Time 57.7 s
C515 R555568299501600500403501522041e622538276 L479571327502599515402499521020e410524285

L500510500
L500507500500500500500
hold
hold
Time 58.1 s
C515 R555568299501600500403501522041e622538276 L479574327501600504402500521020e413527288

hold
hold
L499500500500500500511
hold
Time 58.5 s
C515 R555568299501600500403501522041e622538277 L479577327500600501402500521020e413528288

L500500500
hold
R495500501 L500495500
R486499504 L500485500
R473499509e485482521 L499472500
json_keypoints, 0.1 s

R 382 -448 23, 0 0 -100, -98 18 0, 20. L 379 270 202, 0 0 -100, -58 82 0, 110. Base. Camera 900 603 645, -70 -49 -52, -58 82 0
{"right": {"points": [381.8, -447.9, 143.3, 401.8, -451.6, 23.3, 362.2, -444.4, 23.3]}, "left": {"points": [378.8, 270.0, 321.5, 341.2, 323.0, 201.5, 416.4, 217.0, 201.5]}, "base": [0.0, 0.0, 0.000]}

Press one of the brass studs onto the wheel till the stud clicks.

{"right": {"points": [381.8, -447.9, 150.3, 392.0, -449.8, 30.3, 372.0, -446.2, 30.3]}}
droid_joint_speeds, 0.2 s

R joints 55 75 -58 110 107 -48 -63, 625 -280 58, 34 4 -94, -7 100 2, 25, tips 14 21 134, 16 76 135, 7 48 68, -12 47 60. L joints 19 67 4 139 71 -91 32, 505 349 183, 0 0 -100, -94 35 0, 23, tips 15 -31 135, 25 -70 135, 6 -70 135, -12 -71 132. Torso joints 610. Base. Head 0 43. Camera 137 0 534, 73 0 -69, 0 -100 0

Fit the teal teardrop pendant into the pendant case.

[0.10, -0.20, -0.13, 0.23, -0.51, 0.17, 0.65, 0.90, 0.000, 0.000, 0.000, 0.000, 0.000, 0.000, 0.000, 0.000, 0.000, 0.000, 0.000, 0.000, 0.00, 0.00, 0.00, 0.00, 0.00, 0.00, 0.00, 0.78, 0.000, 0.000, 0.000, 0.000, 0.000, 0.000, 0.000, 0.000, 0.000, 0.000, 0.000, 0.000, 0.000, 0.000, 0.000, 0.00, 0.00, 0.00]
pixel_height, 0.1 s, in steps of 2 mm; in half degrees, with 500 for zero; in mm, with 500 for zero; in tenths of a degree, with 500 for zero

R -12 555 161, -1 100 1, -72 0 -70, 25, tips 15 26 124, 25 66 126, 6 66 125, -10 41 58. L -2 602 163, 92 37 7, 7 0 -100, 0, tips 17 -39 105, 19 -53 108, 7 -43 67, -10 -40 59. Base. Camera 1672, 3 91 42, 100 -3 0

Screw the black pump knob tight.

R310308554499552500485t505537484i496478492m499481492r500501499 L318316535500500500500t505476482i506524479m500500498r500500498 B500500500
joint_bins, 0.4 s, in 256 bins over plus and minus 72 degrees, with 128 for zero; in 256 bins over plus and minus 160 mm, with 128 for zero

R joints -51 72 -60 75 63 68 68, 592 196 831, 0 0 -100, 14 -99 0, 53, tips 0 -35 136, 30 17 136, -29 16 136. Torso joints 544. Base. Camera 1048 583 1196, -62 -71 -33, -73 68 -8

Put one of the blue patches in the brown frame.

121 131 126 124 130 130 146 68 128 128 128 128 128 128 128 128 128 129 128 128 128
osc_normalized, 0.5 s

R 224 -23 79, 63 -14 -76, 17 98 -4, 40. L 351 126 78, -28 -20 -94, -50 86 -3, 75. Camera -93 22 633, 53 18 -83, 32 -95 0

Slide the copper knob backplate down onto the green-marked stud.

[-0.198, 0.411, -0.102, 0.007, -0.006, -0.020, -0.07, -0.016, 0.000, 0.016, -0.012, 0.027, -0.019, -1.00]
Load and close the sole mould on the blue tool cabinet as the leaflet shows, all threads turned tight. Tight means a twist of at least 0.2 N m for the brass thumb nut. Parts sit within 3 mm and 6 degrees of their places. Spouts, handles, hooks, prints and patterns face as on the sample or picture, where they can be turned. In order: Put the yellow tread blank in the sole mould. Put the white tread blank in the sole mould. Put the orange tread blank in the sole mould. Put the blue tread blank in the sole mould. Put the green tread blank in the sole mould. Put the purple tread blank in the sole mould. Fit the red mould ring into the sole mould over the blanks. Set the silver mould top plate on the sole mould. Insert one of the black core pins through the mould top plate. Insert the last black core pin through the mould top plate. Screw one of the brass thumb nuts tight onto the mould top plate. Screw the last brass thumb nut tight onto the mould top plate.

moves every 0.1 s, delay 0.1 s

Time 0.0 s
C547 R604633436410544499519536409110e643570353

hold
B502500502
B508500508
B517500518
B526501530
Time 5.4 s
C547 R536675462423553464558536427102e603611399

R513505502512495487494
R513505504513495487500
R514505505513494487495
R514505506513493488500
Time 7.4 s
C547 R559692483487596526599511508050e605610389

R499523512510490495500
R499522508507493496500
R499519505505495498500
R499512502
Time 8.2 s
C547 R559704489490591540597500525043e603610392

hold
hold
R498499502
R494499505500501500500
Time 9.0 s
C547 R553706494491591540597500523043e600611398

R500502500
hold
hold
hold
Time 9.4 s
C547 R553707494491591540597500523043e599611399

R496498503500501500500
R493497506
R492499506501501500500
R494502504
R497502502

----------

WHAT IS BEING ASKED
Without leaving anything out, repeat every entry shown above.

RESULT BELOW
Time 57.7 s
C515 R555568299501600500403501522041e622538276 L479571327502599515402499521020e410524285

L500510500
L500507500500500500500
hold
hold
Time 58.1 s
C515 R555568299501600500403501522041e622538276 L479574327501600504402500521020e413527288

hold
hold
L499500500500500500511
hold
Time 58.5 s
C515 R555568299501600500403501522041e622538277 L479577327500600501402500521020e413528288

L500500500
hold
R495500501 L500495500
R486499504 L500485500
R473499509e485482521 L499472500
json_keypoints, 0.1 s

R 382 -448 23, 0 0 -100, -98 18 0, 20. L 379 270 202, 0 0 -100, -58 82 0, 110. Base. Camera 900 603 645, -70 -49 -52, -58 82 0
{"right": {"points": [381.8, -447.9, 143.3, 401.8, -451.6, 23.3, 362.2, -444.4, 23.3]}, "left": {"points": [378.8, 270.0, 321.5, 341.2, 323.0, 201.5, 416.4, 217.0, 201.5]}, "base": [0.0, 0.0, 0.000]}

Press one of the brass studs onto the wheel till the stud clicks.

{"right": {"points": [381.8, -447.9, 150.3, 392.0, -449.8, 30.3, 372.0, -446.2, 30.3]}}
droid_joint_speeds, 0.2 s

R joints 55 75 -58 110 107 -48 -63, 625 -280 58, 34 4 -94, -7 100 2, 25, tips 14 21 134, 16 76 135, 7 48 68, -12 47 60. L joints 19 67 4 139 71 -91 32, 505 349 183, 0 0 -100, -94 35 0, 23, tips 15 -31 135, 25 -70 135, 6 -70 135, -12 -71 132. Torso joints 610. Base. Head 0 43. Camera 137 0 534, 73 0 -69, 0 -100 0

Fit the teal teardrop pendant into the pendant case.

[0.10, -0.20, -0.13, 0.23, -0.51, 0.17, 0.65, 0.90, 0.000, 0.000, 0.000, 0.000, 0.000, 0.000, 0.000, 0.000, 0.000, 0.000, 0.000, 0.000, 0.00, 0.00, 0.00, 0.00, 0.00, 0.00, 0.00, 0.78, 0.000, 0.000, 0.000, 0.000, 0.000, 0.000, 0.000, 0.000, 0.000, 0.000, 0.000, 0.000, 0.000, 0.000, 0.000, 0.00, 0.00, 0.00]
pixel_height, 0.1 s, in steps of 2 mm; in half degrees, with 500 for zero; in mm, with 500 for zero; in tenths of a degree, with 500 for zero

R -12 555 161, -1 100 1, -72 0 -70, 25, tips 15 26 124, 25 66 126, 6 66 125, -10 41 58. L -2 602 163, 92 37 7, 7 0 -100, 0, tips 17 -39 105, 19 -53 108, 7 -43 67, -10 -40 59. Base. Camera 1672, 3 91 42, 100 -3 0

Screw the black pump knob tight.

R310308554499552500485t505537484i496478492m499481492r500501499 L318316535500500500500t505476482i506524479m500500498r500500498 B500500500
joint_bins, 0.4 s, in 256 bins over plus and minus 72 degrees, with 128 for zero; in 256 bins over plus and minus 160 mm, with 128 for zero

R joints -51 72 -60 75 63 68 68, 592 196 831, 0 0 -100, 14 -99 0, 53, tips 0 -35 136, 30 17 136, -29 16 136. Torso joints 544. Base. Camera 1048 583 1196, -62 -71 -33, -73 68 -8

Put one of the blue patches in the brown frame.

121 131 126 124 130 130 146 68 128 128 128 128 128 128 128 128 128 129 128 128 128
osc_normalized, 0.5 s

R 224 -23 79, 63 -14 -76, 17 98 -4, 40. L 351 126 78, -28 -20 -94, -50 86 -3, 75. Camera -93 22 633, 53 18 -83, 32 -95 0

Slide the copper knob backplate down onto the green-marked stud.

[-0.198, 0.411, -0.102, 0.007, -0.006, -0.020, -0.07, -0.016, 0.000, 0.016, -0.012, 0.027, -0.019, -1.00]
Load and close the sole mould on the blue tool cabinet as the leaflet shows, all threads turned tight. Tight means a twist of at least 0.2 N m for the brass thumb nut. Parts sit within 3 mm and 6 degrees of their places. Spouts, handles, hooks, prints and patterns face as on the sample or picture, where they can be turned. In order: Put the yellow tread blank in the sole mould. Put the white tread blank in the sole mould. Put the orange tread blank in the sole mould. Put the blue tread blank in the sole mould. Put the green tread blank in the sole mould. Put the purple tread blank in the sole mould. Fit the red mould ring into the sole mould over the blanks. Set the silver mould top plate on the sole mould. Insert one of the black core pins through the mould top plate. Insert the last black core pin through the mould top plate. Screw one of the brass thumb nuts tight onto the mould top plate. Screw the last brass thumb nut tight onto the mould top plate.

moves every 0.1 s, delay 0.1 s

Time 0.0 s
C547 R604633436410544499519536409110e643570353

hold
B502500502
B508500508
B517500518
B526501530
Time 5.4 s
C547 R536675462423553464558536427102e603611399

R513505502512495487494
R513505504513495487500
R514505505513494487495
R514505506513493488500
Time 7.4 s
C547 R559692483487596526599511508050e605610389

R499523512510490495500
R499522508507493496500
R499519505505495498500
R499512502
Time 8.2 s
C547 R559704489490591540597500525043e603610392

hold
hold
R498499502
R494499505500501500500
Time 9.0 s
C547 R553706494491591540597500523043e600611398

R500502500
hold
hold
hold
Time 9.4 s
C547 R553707494491591540597500523043e599611399

R496498503500501500500
R493497506
R492499506501501500500
R494502504
R497502502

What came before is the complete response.